API endpoints used to control training flow.

Training has three endpoints which can be triggered through the API

Run Training

  • Running the training is defined as sending a post request to the trainer API which will handle the job of generating all the required config files and directories, execute and track TLT CLI commands to start and monitor the training.

  • Everything runs on multiprocess and is governed by MetaFlow.

  • API responds back with 200 status code with a message {"success": "flow started"} and tracks spawned process Id's.

  • In case the API receives multiple run training requests it check for the registered Pid's and if those processes are running then it responds with 200 status code with a message{"warning":"flow running"}.

  • This ensures that already running training is not disturbed and no new training gets started.

Training status

  • Other application communicating with the API to start training, can get the training progress and various stats to show in the UI or to take necessary actions.

  • The /stats endpoint allows getting the training stats.

  • It responds with a status code of 200 and JSON data containing all the training specific information such as current epoch, training accuracy, time elapsed etc.

Stop Training

  • Stopping the training can be tricky as the training is started with a command-line line tool tlt-train.

  • Metaflow governs these processes and keeps the track of the Id's of these Processes.
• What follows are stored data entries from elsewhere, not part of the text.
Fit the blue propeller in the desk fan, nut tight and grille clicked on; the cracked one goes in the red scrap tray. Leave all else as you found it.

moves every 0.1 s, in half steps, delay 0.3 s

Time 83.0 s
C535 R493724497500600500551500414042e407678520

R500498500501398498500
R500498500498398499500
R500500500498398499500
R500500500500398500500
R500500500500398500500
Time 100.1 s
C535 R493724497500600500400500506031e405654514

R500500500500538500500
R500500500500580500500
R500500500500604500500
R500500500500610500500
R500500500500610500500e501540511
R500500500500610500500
  • When stop command is received, a background thread is started which continuously sends post request to /kill endpoint until the training is terminated.

  • If the API receives multiple stop requests, it just ignores them and responds with status code 202 and message {"processing": "kill signal accepted"} as long the background thread is running.

  • In the end when the training is actually stopped and it's registered PID doesn't exist any longer the endpoint responds with status code of 200 with a message {"success": "flow stopped"}.